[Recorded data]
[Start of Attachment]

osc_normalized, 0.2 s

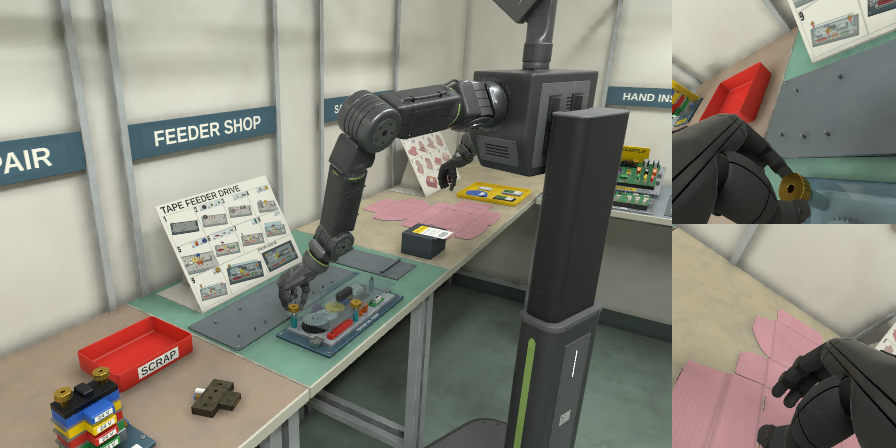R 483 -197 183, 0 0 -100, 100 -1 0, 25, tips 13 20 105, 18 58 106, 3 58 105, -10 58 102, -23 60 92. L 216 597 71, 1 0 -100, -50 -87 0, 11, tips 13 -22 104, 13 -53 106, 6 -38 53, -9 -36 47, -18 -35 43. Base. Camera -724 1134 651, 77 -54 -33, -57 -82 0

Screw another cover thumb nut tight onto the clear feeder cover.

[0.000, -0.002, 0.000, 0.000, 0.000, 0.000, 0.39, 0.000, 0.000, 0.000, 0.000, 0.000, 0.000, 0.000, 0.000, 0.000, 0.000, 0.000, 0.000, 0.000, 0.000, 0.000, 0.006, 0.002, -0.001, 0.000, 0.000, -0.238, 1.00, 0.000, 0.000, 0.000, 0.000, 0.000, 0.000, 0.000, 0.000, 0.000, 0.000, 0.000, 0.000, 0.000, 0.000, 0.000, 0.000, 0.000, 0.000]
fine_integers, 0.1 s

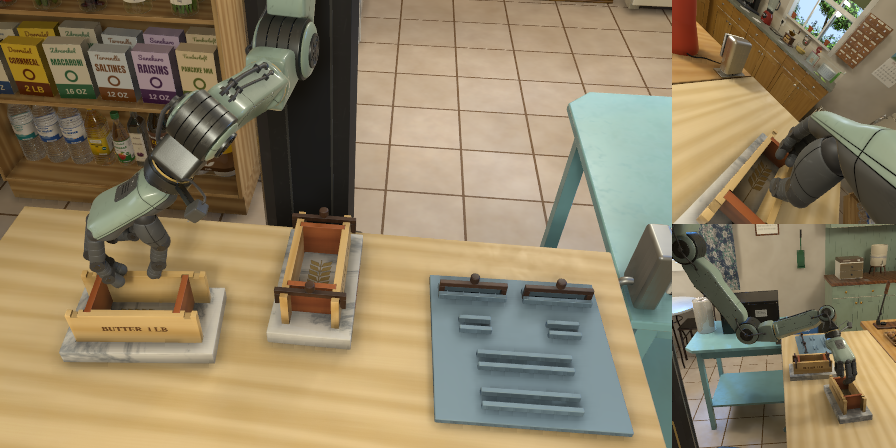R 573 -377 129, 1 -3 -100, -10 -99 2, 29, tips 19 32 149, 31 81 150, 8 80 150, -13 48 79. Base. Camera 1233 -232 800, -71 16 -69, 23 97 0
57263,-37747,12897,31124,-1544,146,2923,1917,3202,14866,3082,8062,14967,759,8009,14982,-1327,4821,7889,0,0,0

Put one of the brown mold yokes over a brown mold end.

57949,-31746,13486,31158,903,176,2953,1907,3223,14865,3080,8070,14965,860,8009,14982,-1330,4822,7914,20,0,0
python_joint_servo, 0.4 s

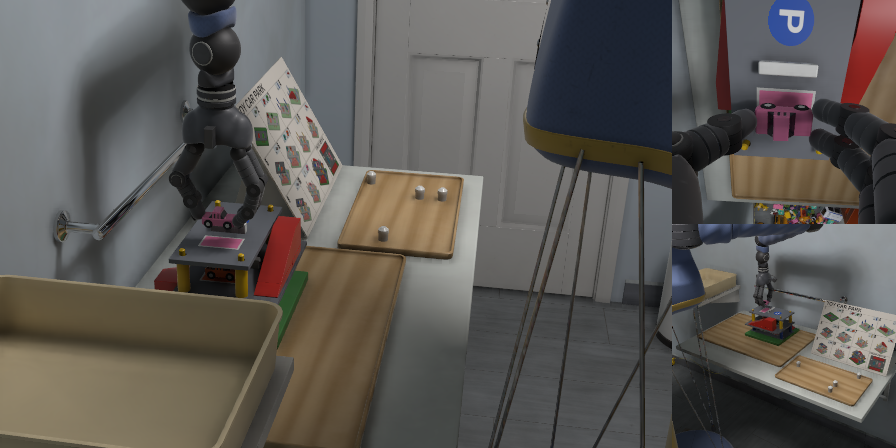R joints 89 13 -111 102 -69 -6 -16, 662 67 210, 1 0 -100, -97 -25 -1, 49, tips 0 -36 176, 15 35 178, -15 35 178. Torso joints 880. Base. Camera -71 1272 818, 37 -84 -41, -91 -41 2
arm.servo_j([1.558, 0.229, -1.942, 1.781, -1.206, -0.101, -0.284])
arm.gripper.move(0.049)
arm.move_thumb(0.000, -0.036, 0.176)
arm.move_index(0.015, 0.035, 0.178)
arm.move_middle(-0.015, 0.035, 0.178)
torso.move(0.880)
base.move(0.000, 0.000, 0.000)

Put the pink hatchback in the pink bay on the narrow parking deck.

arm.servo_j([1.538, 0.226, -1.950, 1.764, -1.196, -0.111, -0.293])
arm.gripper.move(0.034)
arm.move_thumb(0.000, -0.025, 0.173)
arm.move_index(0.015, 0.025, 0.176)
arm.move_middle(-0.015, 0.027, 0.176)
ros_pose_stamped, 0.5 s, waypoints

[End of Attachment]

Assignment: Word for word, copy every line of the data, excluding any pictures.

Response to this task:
osc_normalized, 0.2 s

R 483 -197 183, 0 0 -100, 100 -1 0, 25, tips 13 20 105, 18 58 106, 3 58 105, -10 58 102, -23 60 92. L 216 597 71, 1 0 -100, -50 -87 0, 11, tips 13 -22 104, 13 -53 106, 6 -38 53, -9 -36 47, -18 -35 43. Base. Camera -724 1134 651, 77 -54 -33, -57 -82 0

Screw another cover thumb nut tight onto the clear feeder cover.

[0.000, -0.002, 0.000, 0.000, 0.000, 0.000, 0.39, 0.000, 0.000, 0.000, 0.000, 0.000, 0.000, 0.000, 0.000, 0.000, 0.000, 0.000, 0.000, 0.000, 0.000, 0.000, 0.006, 0.002, -0.001, 0.000, 0.000, -0.238, 1.00, 0.000, 0.000, 0.000, 0.000, 0.000, 0.000, 0.000, 0.000, 0.000, 0.000, 0.000, 0.000, 0.000, 0.000, 0.000, 0.000, 0.000, 0.000]
fine_integers, 0.1 s

R 573 -377 129, 1 -3 -100, -10 -99 2, 29, tips 19 32 149, 31 81 150, 8 80 150, -13 48 79. Base. Camera 1233 -232 800, -71 16 -69, 23 97 0
57263,-37747,12897,31124,-1544,146,2923,1917,3202,14866,3082,8062,14967,759,8009,14982,-1327,4821,7889,0,0,0

Put one of the brown mold yokes over a brown mold end.

57949,-31746,13486,31158,903,176,2953,1907,3223,14865,3080,8070,14965,860,8009,14982,-1330,4822,7914,20,0,0
python_joint_servo, 0.4 s

R joints 89 13 -111 102 -69 -6 -16, 662 67 210, 1 0 -100, -97 -25 -1, 49, tips 0 -36 176, 15 35 178, -15 35 178. Torso joints 880. Base. Camera -71 1272 818, 37 -84 -41, -91 -41 2
arm.servo_j([1.558, 0.229, -1.942, 1.781, -1.206, -0.101, -0.284])
arm.gripper.move(0.049)
arm.move_thumb(0.000, -0.036, 0.176)
arm.move_index(0.015, 0.035, 0.178)
arm.move_middle(-0.015, 0.035, 0.178)
torso.move(0.880)
base.move(0.000, 0.000, 0.000)

Put the pink hatchback in the pink bay on the narrow parking deck.

arm.servo_j([1.538, 0.226, -1.950, 1.764, -1.196, -0.111, -0.293])
arm.gripper.move(0.034)
arm.move_thumb(0.000, -0.025, 0.173)
arm.move_index(0.015, 0.025, 0.176)
arm.move_middle(-0.015, 0.027, 0.176)
ros_pose_stamped, 0.5 s, waypoints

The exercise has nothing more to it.